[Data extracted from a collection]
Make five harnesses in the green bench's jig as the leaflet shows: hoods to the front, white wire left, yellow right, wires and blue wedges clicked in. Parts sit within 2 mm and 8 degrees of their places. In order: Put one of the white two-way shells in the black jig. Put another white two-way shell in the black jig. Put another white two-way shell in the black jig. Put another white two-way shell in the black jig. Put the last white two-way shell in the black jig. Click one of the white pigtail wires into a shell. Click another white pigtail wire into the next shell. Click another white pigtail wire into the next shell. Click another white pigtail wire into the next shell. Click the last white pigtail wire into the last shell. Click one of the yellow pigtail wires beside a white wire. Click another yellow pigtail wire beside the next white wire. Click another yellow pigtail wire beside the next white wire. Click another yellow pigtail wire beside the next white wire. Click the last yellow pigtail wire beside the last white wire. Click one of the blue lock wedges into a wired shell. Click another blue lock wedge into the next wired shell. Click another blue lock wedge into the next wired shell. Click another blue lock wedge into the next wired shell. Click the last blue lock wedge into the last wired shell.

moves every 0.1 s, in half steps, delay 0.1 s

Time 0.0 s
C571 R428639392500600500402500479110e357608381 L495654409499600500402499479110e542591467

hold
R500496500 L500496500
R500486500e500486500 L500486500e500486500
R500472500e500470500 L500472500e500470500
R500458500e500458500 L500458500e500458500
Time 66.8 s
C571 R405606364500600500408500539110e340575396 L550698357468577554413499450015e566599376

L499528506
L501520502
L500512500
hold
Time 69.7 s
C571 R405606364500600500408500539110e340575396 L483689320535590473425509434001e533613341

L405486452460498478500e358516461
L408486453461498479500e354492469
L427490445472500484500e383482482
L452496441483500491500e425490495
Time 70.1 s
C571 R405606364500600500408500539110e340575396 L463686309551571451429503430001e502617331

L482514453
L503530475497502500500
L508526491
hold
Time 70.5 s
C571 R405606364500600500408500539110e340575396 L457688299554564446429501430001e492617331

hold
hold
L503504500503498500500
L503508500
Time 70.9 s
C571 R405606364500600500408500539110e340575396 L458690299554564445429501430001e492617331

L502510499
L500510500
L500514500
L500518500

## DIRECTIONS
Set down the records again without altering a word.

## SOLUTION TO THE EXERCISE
Make five harnesses in the green bench's jig as the leaflet shows: hoods to the front, white wire left, yellow right, wires and blue wedges clicked in. Parts sit within 2 mm and 8 degrees of their places. In order: Put one of the white two-way shells in the black jig. Put another white two-way shell in the black jig. Put another white two-way shell in the black jig. Put another white two-way shell in the black jig. Put the last white two-way shell in the black jig. Click one of the white pigtail wires into a shell. Click another white pigtail wire into the next shell. Click another white pigtail wire into the next shell. Click another white pigtail wire into the next shell. Click the last white pigtail wire into the last shell. Click one of the yellow pigtail wires beside a white wire. Click another yellow pigtail wire beside the next white wire. Click another yellow pigtail wire beside the next white wire. Click another yellow pigtail wire beside the next white wire. Click the last yellow pigtail wire beside the last white wire. Click one of the blue lock wedges into a wired shell. Click another blue lock wedge into the next wired shell. Click another blue lock wedge into the next wired shell. Click another blue lock wedge into the next wired shell. Click the last blue lock wedge into the last wired shell.

moves every 0.1 s, in half steps, delay 0.1 s

Time 0.0 s
C571 R428639392500600500402500479110e357608381 L495654409499600500402499479110e542591467

hold
R500496500 L500496500
R500486500e500486500 L500486500e500486500
R500472500e500470500 L500472500e500470500
R500458500e500458500 L500458500e500458500
Time 66.8 s
C571 R405606364500600500408500539110e340575396 L550698357468577554413499450015e566599376

L499528506
L501520502
L500512500
hold
Time 69.7 s
C571 R405606364500600500408500539110e340575396 L483689320535590473425509434001e533613341

L405486452460498478500e358516461
L408486453461498479500e354492469
L427490445472500484500e383482482
L452496441483500491500e425490495
Time 70.1 s
C571 R405606364500600500408500539110e340575396 L463686309551571451429503430001e502617331

L482514453
L503530475497502500500
L508526491
hold
Time 70.5 s
C571 R405606364500600500408500539110e340575396 L457688299554564446429501430001e492617331

hold
hold
L503504500503498500500
L503508500
Time 70.9 s
C571 R405606364500600500408500539110e340575396 L458690299554564445429501430001e492617331

L502510499
L500510500
L500514500
L500518500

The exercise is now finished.